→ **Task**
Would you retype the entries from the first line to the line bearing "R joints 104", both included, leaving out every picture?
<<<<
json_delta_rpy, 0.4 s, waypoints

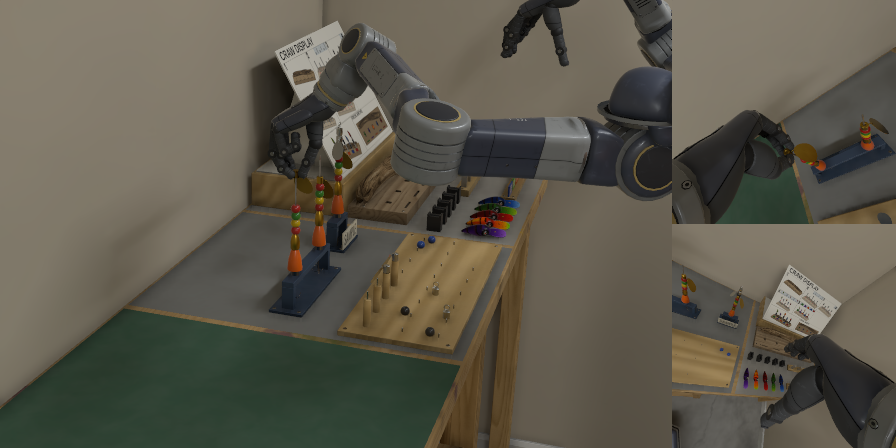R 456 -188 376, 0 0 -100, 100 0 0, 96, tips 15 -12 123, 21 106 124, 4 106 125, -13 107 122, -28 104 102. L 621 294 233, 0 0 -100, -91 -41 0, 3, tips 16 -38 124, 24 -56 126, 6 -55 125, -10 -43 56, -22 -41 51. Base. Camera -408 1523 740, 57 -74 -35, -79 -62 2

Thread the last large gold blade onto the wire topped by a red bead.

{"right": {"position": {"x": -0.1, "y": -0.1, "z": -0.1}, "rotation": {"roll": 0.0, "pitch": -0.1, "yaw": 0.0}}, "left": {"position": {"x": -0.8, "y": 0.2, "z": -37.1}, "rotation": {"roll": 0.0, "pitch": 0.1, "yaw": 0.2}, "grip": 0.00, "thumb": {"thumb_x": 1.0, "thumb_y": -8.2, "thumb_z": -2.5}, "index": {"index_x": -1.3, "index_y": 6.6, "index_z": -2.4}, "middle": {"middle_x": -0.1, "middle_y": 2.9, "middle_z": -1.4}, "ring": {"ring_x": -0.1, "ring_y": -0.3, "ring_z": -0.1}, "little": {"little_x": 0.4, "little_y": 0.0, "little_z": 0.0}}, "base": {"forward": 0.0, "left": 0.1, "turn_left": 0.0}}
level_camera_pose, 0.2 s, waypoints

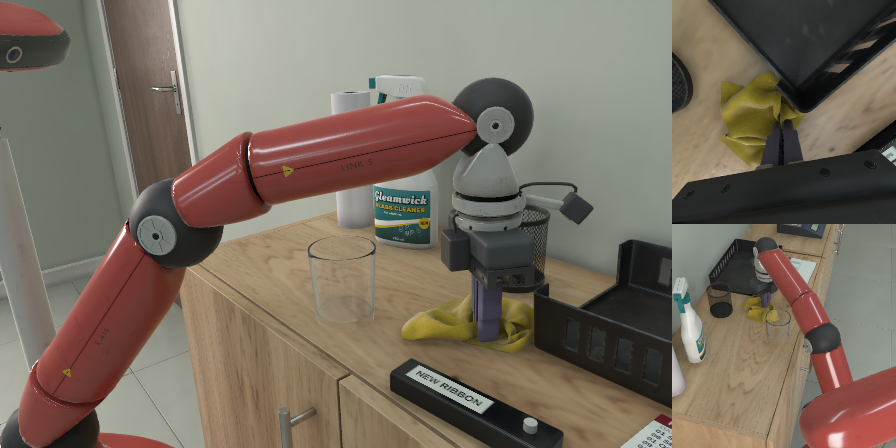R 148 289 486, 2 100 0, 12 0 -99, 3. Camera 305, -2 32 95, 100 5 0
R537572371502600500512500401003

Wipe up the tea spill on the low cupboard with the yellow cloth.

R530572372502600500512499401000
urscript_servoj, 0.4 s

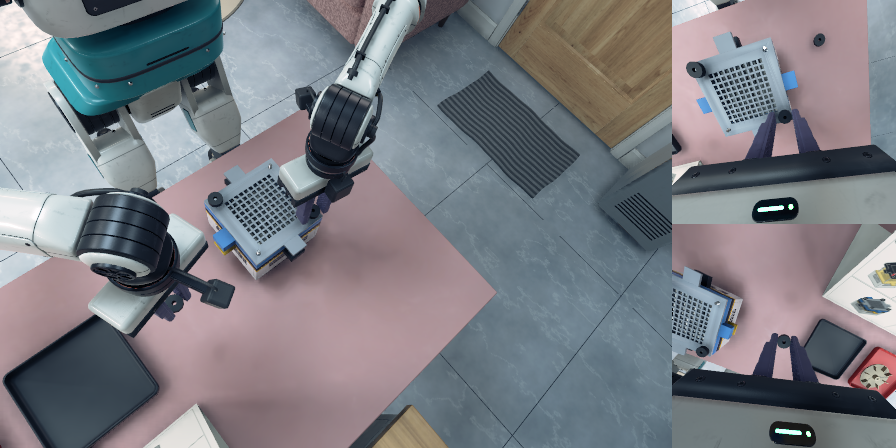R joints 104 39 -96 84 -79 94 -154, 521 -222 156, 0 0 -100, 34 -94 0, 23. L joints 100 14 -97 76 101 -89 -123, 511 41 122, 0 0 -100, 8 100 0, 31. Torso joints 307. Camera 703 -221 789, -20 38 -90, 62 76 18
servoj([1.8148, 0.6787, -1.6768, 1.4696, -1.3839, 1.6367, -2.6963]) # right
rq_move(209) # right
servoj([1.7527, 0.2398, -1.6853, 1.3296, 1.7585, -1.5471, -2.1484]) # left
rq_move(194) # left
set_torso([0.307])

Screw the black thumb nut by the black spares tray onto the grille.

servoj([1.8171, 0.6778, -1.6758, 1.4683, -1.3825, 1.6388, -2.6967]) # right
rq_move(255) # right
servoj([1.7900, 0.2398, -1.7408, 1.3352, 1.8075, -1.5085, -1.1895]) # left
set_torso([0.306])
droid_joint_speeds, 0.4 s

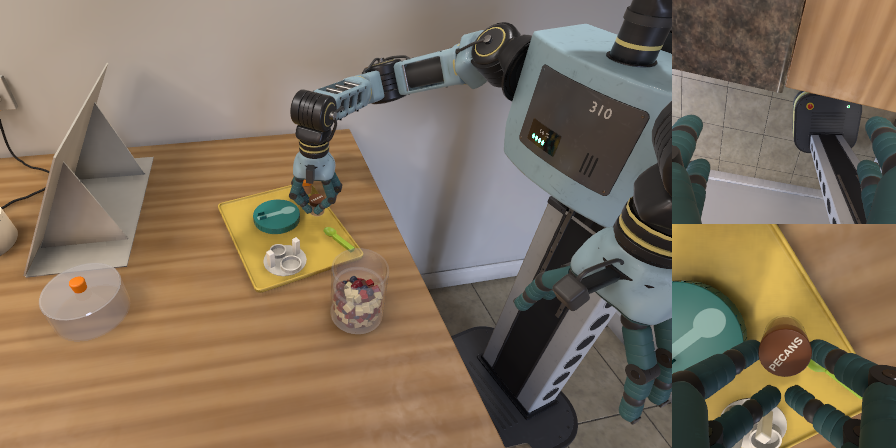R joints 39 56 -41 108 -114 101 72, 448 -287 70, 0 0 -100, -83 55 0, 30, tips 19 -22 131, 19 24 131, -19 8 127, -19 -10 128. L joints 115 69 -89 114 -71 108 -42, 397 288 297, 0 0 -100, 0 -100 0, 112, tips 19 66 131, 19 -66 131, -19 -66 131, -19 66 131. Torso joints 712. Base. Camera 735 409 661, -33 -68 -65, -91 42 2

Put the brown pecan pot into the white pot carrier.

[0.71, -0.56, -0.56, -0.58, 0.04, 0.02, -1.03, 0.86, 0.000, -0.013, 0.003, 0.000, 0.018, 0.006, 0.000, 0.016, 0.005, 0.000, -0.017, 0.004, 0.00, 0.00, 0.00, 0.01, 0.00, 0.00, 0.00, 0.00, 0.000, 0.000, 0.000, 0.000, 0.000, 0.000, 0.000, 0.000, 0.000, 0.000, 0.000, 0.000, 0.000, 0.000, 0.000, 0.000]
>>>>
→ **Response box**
json_delta_rpy, 0.4 s, waypoints

R 456 -188 376, 0 0 -100, 100 0 0, 96, tips 15 -12 123, 21 106 124, 4 106 125, -13 107 122, -28 104 102. L 621 294 233, 0 0 -100, -91 -41 0, 3, tips 16 -38 124, 24 -56 126, 6 -55 125, -10 -43 56, -22 -41 51. Base. Camera -408 1523 740, 57 -74 -35, -79 -62 2

Thread the last large gold blade onto the wire topped by a red bead.

{"right": {"position": {"x": -0.1, "y": -0.1, "z": -0.1}, "rotation": {"roll": 0.0, "pitch": -0.1, "yaw": 0.0}}, "left": {"position": {"x": -0.8, "y": 0.2, "z": -37.1}, "rotation": {"roll": 0.0, "pitch": 0.1, "yaw": 0.2}, "grip": 0.00, "thumb": {"thumb_x": 1.0, "thumb_y": -8.2, "thumb_z": -2.5}, "index": {"index_x": -1.3, "index_y": 6.6, "index_z": -2.4}, "middle": {"middle_x": -0.1, "middle_y": 2.9, "middle_z": -1.4}, "ring": {"ring_x": -0.1, "ring_y": -0.3, "ring_z": -0.1}, "little": {"little_x": 0.4, "little_y": 0.0, "little_z": 0.0}}, "base": {"forward": 0.0, "left": 0.1, "turn_left": 0.0}}
level_camera_pose, 0.2 s, waypoints

R 148 289 486, 2 100 0, 12 0 -99, 3. Camera 305, -2 32 95, 100 5 0
R537572371502600500512500401003

Wipe up the tea spill on the low cupboard with the yellow cloth.

R530572372502600500512499401000
urscript_servoj, 0.4 s

R joints 104 39 -96 84 -79 94 -154, 521 -222 156, 0 0 -100, 34 -94 0, 23. L joints 100 14 -97 76 101 -89 -123, 511 41 122, 0 0 -100, 8 100 0, 31. Torso joints 307. Camera 703 -221 789, -20 38 -90, 62 76 18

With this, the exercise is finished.